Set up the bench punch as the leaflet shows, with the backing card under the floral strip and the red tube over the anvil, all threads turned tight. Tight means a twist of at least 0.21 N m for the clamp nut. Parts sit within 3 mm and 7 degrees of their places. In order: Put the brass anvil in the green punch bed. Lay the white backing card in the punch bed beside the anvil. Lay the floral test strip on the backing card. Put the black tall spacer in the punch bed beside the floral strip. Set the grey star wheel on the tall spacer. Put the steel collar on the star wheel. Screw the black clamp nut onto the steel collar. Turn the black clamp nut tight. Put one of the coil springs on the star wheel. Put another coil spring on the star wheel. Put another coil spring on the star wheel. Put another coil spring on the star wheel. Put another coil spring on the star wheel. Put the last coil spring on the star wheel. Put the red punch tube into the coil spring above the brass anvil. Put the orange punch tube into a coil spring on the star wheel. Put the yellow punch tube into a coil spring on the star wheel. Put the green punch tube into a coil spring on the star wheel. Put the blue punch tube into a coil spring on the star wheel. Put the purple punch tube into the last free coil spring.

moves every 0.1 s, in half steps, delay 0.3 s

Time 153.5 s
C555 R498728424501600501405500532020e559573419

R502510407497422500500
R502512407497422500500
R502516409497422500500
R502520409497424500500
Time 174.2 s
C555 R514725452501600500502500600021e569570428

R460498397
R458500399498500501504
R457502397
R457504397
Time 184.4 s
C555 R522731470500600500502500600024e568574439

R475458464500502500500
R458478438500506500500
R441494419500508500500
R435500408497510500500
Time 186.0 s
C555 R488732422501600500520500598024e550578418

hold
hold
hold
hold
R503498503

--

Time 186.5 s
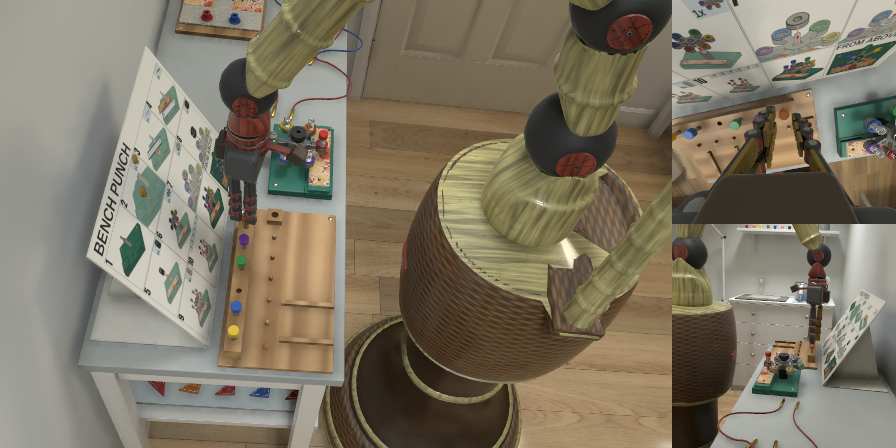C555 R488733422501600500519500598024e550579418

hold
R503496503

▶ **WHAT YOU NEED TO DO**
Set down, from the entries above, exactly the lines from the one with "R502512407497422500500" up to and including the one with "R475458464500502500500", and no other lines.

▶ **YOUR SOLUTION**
R502512407497422500500
R502516409497422500500
R502520409497424500500
Time 174.2 s
C555 R514725452501600500502500600021e569570428

R460498397
R458500399498500501504
R457502397
R457504397
Time 184.4 s
C555 R522731470500600500502500600024e568574439

R475458464500502500500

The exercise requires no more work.